One of my favorite places to look for inspiration when it comes to recipes is the LCBO Food & Drink magazine. Many of you may be familiar with it – it comes out 6 times a year, and the Christmas issue tends to be so popular, that I frequently find myself hunting down my copy by hitting LCBOs which are definitely not in my neighborhood.
These babies get snatched pretty quick, and it is no surprise – the photography is stunning, and the recipes modern, timely and fairly health-conscious. The latest issue (summer 2007) has lots of great ideas including easy salad dressings, a whole section dedicated to limes, and lo and behold – stone fruit trifle with lemon balm cream in a no-cook dinner section. Talk about timely, since I just bought my lemon balm plant 2 weeks ago! I am definitely inspired now.
2 black plums
1 tbsp anisette or pernod to taste (something non-alcoholic would be fine)
1/4 cup sugar
1 cup mascarpone
1/4 cup yogurt
2 tbsp chopped lemon balm (or lemon verbena, or 2 tsp lemon rind)
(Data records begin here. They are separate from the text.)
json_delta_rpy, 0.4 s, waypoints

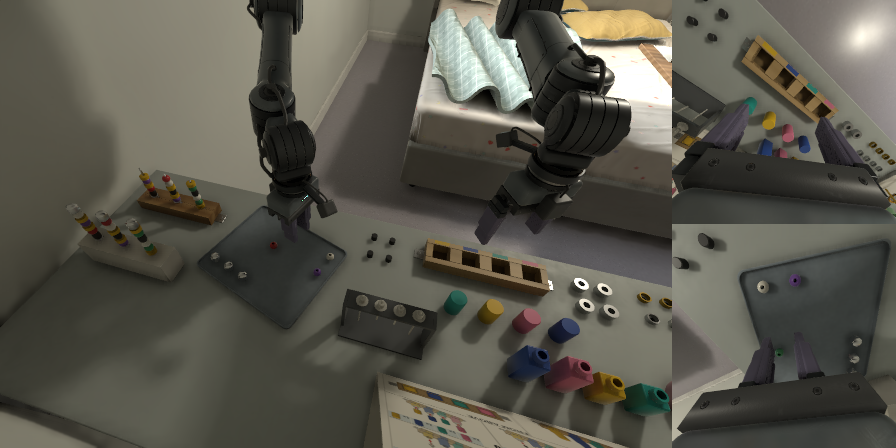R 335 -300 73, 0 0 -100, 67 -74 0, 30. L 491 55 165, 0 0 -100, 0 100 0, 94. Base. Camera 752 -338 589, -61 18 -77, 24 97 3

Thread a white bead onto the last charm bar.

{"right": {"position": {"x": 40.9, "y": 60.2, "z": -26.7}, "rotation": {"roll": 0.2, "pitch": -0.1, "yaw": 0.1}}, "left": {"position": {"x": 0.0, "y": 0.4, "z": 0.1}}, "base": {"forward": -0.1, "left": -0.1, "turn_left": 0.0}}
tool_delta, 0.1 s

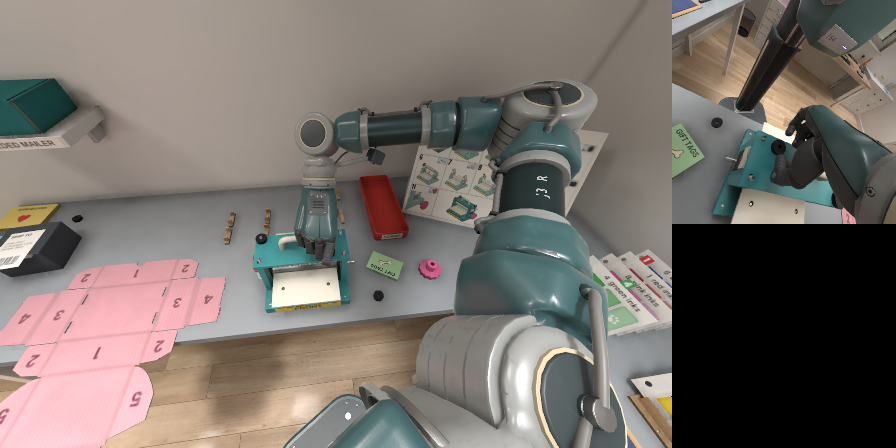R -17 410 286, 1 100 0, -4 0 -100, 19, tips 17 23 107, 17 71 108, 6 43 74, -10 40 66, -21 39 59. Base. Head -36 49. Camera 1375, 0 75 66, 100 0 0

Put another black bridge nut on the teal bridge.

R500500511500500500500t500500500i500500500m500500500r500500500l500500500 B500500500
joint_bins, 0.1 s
garnish – sprigs lemon balm, lemon verbena, or mint
– Peel peaches, remove pits and slice into bowl. Pit and slice apricots and plums
and add to bowl. Toss fruit with anisette and 2 tbsp sugar.
– Whip mascarpone and yogurt together with lemon balm and remaining
2 tbsp sugar. Layer fruit in a glass bowl or individual wine glasses and top
with cream. Garnish with a sprig of lemon balm. Serves 4.
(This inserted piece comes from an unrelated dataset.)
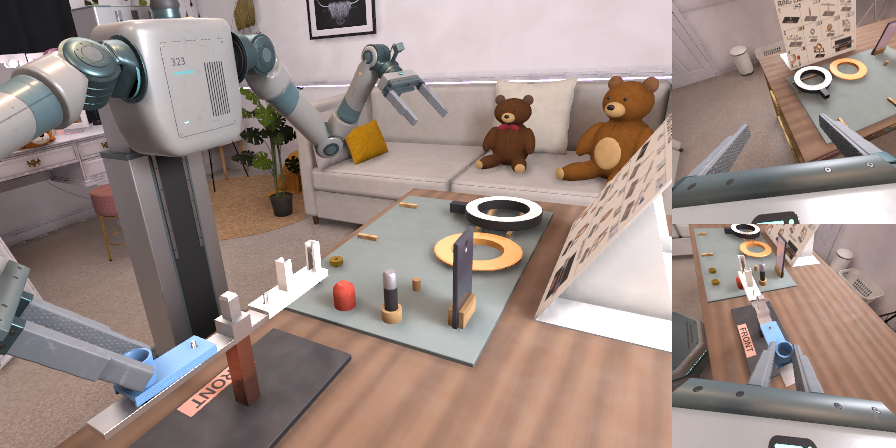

(Food & Drink summer 2007, pg. 60)
I think adding a little crunch to this might be nice – toasted almonds or other nuts? What do you think?
If any of you have a lemon balm recipe, I’d love to hear about it. I am on a lemon balm mission!
PS: Sacred Suzie gave me a great lemon balm tip: it can also soothe upset tummies for those who cannot stomach fennel tea! Thanks Suzie!